Khokhar Dilawar, O'Shea Kelly M, Akin Cem, Baldwin James L, Benjamin Mariel R, Ravikumar Rajan, Hosler Mirie, McMorris Marc S, Sanders Georgiana M, Troost Jonathan P, Baptist Alan P, Oberdoerster Deborah T, Kovalszki Anna
Department of Internal Medicine, Division of Allergy and Clinical Immunology, University of Michigan, Ann Arbor, Mich.
Michigan Institute for Clinical and Health Research, Michigan Medicine, Ann Arbor, Mich.
J Allergy Clin Immunol Glob. 2022 Nov;1(4):209-216. doi: 10.1016/j.jacig.2022.05.012. Epub 2022 Aug 13.
Allergic reactions have been reported with mRNA vaccines for COVID-19 prevention. Patients perceived to be at higher risk for a reaction may be referred to an allergist, although evaluation strategies may differ between allergists.
Our aim was to determine outcomes of COVID-19 vaccinations in patients evaluated by an allergist using different approaches.
We conducted a retrospective case series evaluation of 98 patients seen at the University of Michigan Allergy Clinic for concerns regarding COVID-19 vaccination. Of these 98 patients, 34 underwent skin testing with polyethylene glycol (PEG) 2000 with or without PEG 3350/polysorbate 80 testing.
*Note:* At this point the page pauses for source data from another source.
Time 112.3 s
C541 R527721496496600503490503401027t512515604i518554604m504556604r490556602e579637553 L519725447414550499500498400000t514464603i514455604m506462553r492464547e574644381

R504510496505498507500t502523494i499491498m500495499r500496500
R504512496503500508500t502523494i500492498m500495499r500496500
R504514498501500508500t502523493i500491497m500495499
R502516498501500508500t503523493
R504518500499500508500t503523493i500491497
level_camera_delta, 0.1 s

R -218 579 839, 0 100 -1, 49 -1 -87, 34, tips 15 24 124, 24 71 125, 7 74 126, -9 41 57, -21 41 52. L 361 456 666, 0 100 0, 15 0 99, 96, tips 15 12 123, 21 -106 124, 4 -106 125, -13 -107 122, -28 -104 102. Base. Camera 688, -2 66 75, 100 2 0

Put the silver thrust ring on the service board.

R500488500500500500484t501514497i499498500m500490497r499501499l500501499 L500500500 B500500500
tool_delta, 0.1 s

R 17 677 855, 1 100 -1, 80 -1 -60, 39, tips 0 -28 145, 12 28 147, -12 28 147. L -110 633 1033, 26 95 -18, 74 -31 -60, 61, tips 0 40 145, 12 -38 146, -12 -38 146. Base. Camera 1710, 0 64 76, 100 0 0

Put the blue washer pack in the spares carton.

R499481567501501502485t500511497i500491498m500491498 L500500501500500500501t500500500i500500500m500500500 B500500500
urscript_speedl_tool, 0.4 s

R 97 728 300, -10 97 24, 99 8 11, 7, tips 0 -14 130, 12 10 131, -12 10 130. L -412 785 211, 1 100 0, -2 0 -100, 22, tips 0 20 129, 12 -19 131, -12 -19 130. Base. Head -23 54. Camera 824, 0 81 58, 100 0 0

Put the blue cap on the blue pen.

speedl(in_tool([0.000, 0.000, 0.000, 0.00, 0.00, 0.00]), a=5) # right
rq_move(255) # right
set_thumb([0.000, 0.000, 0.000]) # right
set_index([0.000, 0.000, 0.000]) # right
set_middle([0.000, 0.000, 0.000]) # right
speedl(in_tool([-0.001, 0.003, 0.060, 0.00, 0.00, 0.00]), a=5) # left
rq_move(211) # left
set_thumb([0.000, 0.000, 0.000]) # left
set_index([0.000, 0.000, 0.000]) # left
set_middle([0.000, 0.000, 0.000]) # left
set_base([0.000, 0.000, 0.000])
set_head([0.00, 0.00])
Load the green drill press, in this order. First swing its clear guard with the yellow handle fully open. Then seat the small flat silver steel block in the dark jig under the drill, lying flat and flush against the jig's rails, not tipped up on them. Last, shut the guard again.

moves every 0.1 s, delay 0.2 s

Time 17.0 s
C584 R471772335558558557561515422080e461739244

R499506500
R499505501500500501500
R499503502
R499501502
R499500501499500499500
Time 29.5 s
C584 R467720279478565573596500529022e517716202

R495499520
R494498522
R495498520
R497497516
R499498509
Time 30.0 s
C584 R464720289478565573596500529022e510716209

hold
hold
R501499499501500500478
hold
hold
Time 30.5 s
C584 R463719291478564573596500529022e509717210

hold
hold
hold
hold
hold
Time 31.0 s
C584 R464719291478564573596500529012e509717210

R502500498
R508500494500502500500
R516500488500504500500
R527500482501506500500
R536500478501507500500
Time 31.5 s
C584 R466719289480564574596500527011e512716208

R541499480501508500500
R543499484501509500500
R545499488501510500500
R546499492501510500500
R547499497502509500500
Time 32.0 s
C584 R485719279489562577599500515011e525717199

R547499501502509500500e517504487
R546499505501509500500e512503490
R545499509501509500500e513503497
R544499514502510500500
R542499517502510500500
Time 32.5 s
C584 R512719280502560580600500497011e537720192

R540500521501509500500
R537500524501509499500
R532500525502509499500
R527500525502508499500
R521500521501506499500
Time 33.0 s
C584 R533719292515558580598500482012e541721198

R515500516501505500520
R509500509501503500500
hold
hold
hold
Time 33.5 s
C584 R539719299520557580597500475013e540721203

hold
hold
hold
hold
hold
Of the 34 patients on whom skin testing was performed, 16 underwent testing before vaccination and 18 underwent testing after a reported vaccine-related event. One patient had a positive skin testing result in response to PEG 3350 following a vaccination reaction and natural infection and was advised against a second dose. One patient with a significant history concerning of anaphylaxis in response to PEG had positive results of testing to identify allergy to PEG 2000, PEG 3350, and polysorbate 80 and was advised against vaccination. Of the 98 patients, 63 (64%) tolerated COVID-19 vaccination without complication after evaluation by an allergist.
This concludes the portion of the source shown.